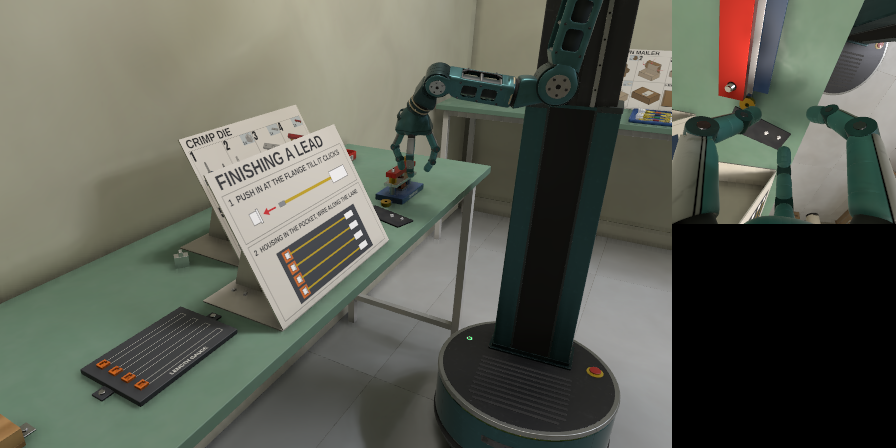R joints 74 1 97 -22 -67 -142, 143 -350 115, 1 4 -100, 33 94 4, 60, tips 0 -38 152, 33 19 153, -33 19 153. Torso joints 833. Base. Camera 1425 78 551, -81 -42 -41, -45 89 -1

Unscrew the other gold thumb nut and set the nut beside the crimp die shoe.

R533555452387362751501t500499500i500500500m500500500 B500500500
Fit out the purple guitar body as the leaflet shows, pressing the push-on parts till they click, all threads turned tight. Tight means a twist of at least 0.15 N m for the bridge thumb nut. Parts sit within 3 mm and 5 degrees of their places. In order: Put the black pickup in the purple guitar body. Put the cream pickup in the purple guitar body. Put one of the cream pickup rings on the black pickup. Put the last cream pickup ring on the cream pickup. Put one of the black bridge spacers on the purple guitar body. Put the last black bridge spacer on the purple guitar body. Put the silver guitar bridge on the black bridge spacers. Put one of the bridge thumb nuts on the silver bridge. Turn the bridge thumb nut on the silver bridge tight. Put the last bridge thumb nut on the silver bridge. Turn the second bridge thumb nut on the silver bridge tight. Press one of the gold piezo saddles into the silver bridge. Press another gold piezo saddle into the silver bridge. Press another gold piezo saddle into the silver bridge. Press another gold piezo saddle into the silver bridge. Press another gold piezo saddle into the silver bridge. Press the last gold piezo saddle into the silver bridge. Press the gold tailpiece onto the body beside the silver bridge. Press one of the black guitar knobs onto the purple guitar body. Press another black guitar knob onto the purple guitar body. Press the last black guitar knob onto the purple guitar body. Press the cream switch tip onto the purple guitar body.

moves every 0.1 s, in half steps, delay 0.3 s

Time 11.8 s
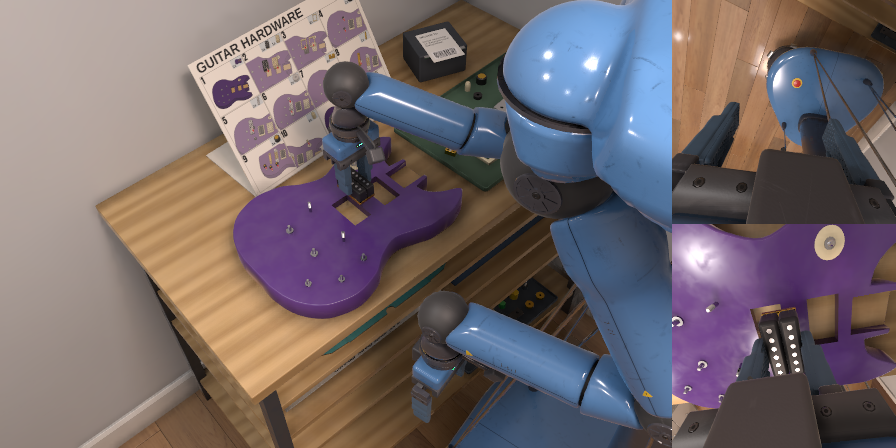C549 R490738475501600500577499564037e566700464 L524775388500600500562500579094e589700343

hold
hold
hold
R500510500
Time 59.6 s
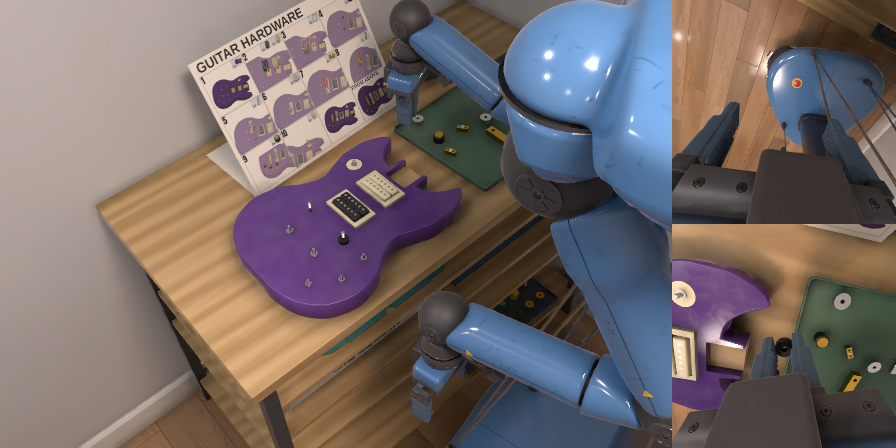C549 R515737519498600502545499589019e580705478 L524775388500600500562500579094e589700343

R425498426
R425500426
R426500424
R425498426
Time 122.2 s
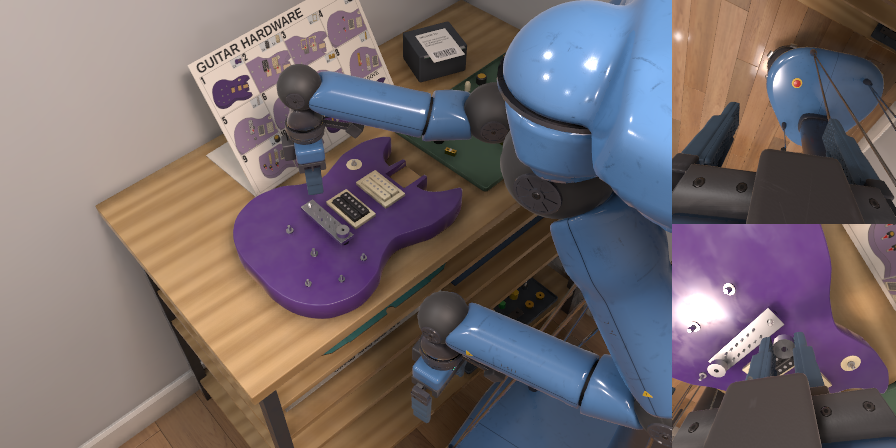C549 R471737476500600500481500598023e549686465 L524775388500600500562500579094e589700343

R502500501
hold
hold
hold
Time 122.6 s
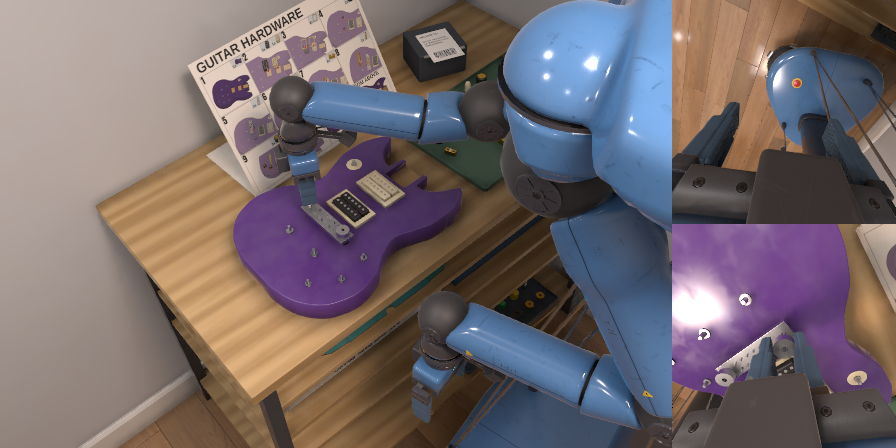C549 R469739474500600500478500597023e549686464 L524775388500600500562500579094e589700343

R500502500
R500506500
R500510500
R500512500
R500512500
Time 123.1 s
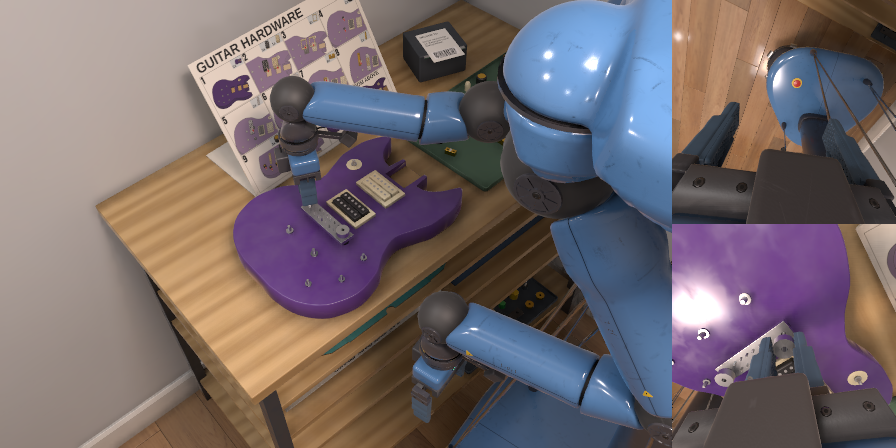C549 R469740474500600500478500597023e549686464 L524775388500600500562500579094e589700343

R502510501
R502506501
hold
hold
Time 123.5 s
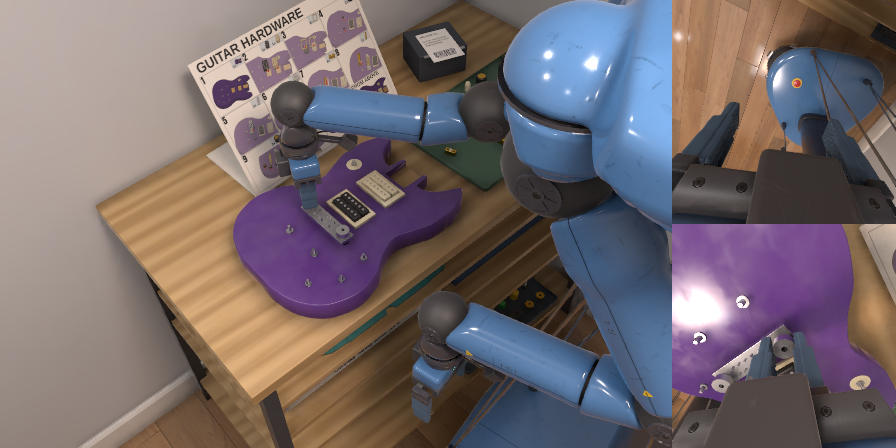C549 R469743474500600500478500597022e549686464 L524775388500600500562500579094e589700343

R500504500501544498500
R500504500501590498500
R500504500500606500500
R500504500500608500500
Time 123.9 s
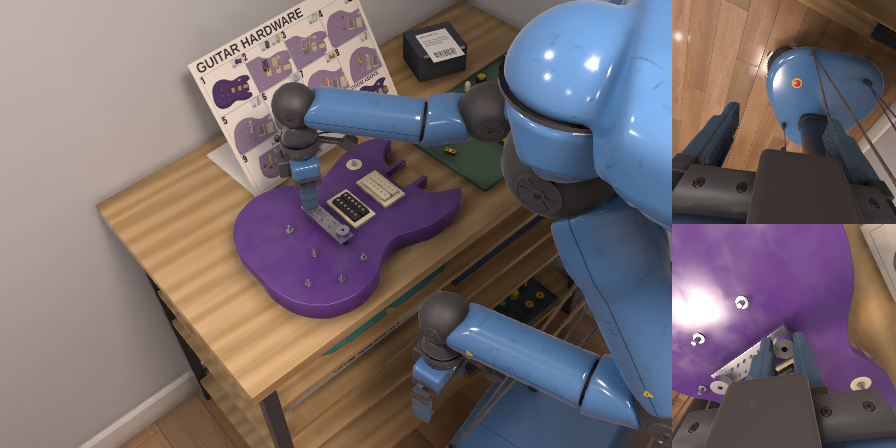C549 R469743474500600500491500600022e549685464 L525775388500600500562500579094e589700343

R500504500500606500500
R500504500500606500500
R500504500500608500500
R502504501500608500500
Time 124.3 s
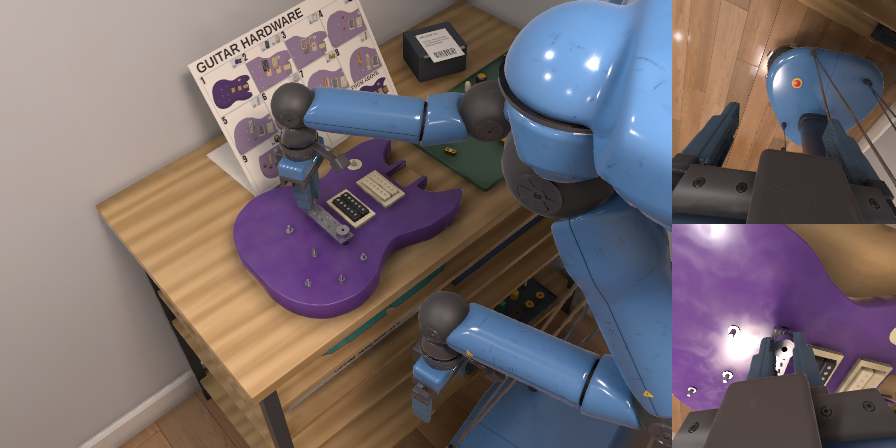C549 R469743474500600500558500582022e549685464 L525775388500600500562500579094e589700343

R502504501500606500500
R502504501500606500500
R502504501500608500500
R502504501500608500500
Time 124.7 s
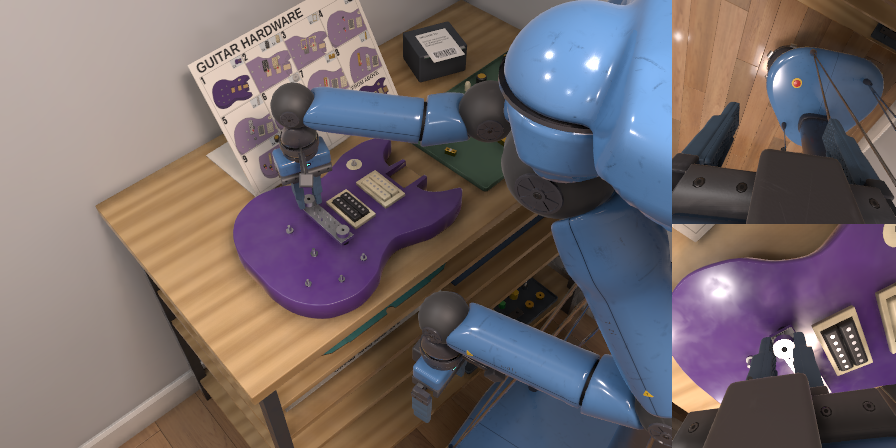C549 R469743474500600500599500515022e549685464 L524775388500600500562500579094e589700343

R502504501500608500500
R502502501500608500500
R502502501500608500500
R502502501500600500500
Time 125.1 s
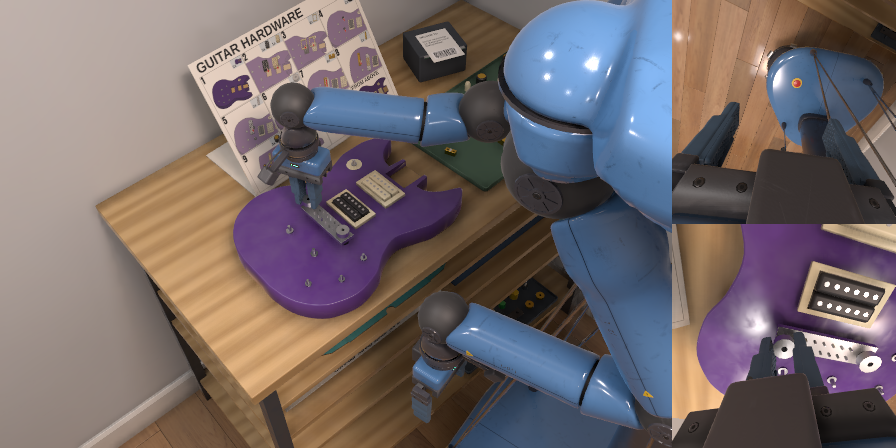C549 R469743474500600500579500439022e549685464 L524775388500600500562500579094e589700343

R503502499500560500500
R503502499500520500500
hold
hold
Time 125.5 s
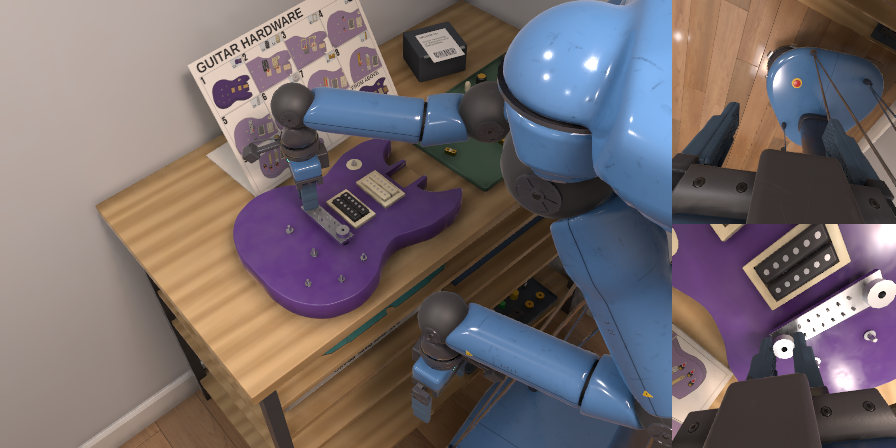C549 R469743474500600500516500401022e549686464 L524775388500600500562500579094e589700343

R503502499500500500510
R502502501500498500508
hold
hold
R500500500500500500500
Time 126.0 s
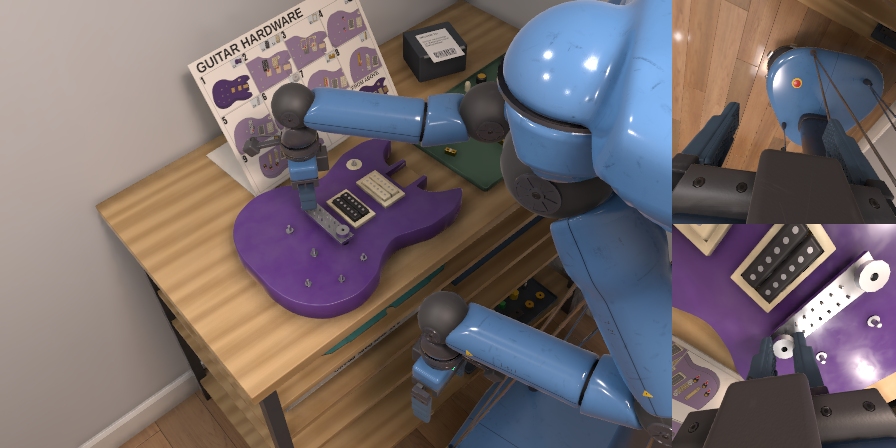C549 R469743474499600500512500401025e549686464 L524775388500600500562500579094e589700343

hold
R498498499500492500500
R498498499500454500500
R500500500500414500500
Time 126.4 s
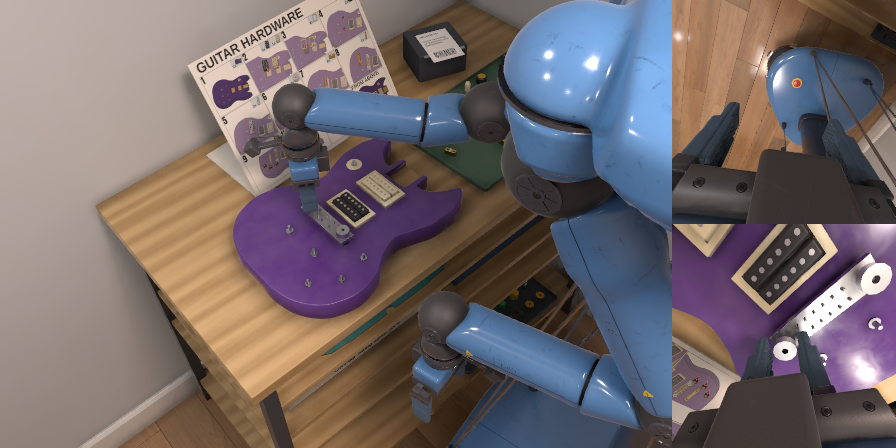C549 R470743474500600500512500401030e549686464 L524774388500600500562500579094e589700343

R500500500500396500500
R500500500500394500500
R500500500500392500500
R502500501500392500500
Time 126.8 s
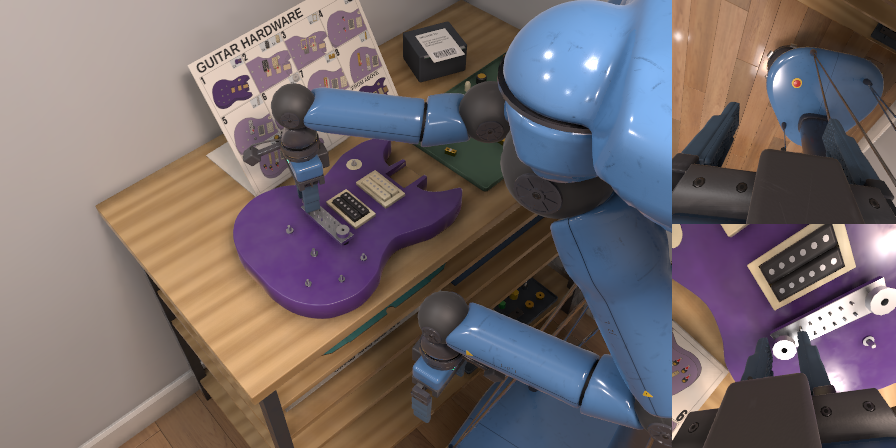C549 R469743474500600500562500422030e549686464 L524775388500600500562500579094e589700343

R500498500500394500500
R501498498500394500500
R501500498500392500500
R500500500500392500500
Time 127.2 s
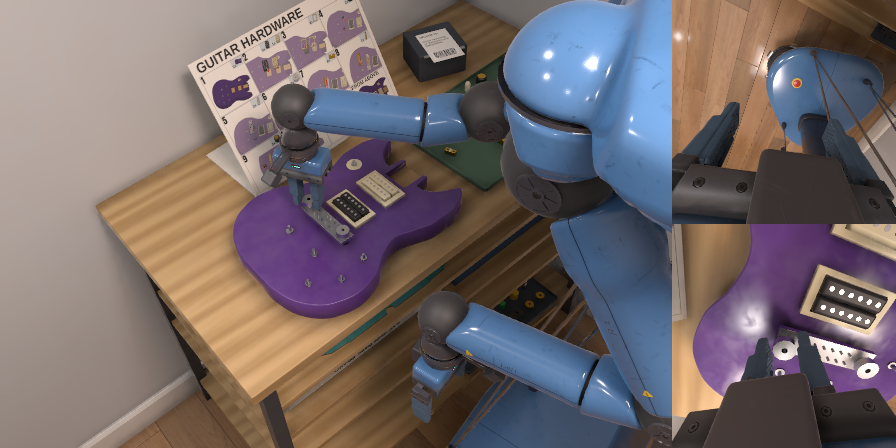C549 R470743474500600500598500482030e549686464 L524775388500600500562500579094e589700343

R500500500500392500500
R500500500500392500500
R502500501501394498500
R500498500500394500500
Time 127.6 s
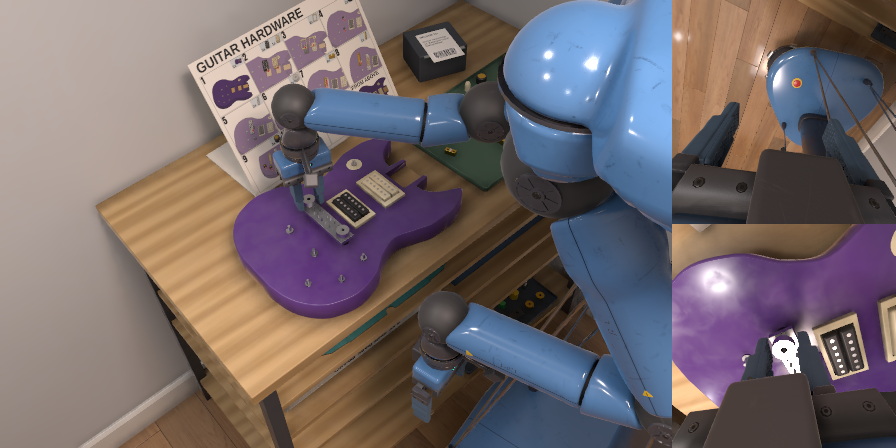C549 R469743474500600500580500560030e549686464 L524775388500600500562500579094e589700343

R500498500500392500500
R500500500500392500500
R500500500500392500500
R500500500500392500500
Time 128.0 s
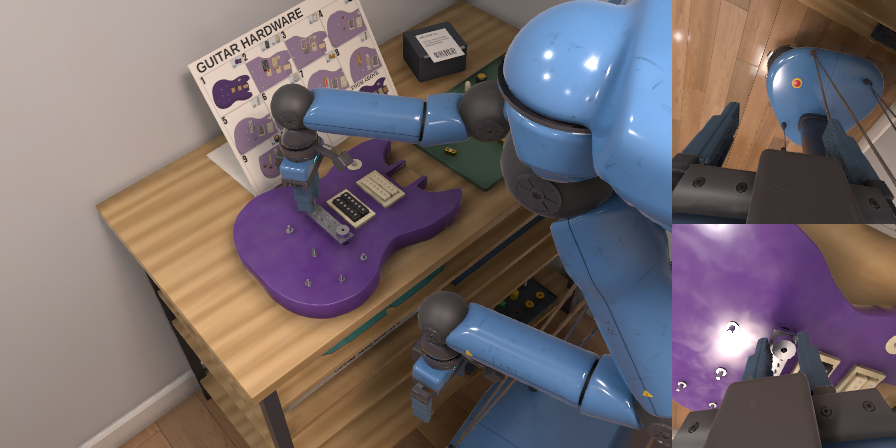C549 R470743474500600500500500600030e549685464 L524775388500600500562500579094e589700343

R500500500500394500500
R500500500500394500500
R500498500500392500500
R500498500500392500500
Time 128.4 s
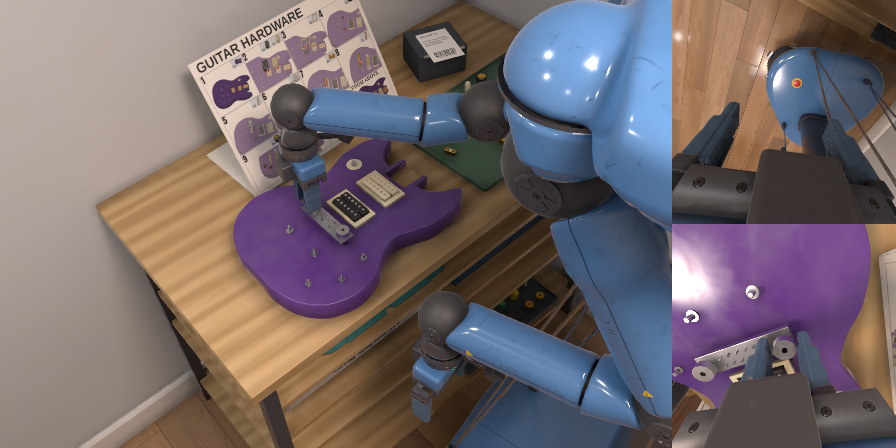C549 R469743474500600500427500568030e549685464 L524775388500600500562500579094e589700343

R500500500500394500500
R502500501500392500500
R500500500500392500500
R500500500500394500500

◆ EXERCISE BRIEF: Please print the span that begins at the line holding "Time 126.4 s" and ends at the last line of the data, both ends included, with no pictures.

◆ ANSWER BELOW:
Time 126.4 s
C549 R470743474500600500512500401030e549686464 L524774388500600500562500579094e589700343

R500500500500396500500
R500500500500394500500
R500500500500392500500
R502500501500392500500
Time 126.8 s
C549 R469743474500600500562500422030e549686464 L524775388500600500562500579094e589700343

R500498500500394500500
R501498498500394500500
R501500498500392500500
R500500500500392500500
Time 127.2 s
C549 R470743474500600500598500482030e549686464 L524775388500600500562500579094e589700343

R500500500500392500500
R500500500500392500500
R502500501501394498500
R500498500500394500500
Time 127.6 s
C549 R469743474500600500580500560030e549686464 L524775388500600500562500579094e589700343

R500498500500392500500
R500500500500392500500
R500500500500392500500
R500500500500392500500
Time 128.0 s
C549 R470743474500600500500500600030e549685464 L524775388500600500562500579094e589700343

R500500500500394500500
R500500500500394500500
R500498500500392500500
R500498500500392500500
Time 128.4 s
C549 R469743474500600500427500568030e549685464 L524775388500600500562500579094e589700343

R500500500500394500500
R502500501500392500500
R500500500500392500500
R500500500500394500500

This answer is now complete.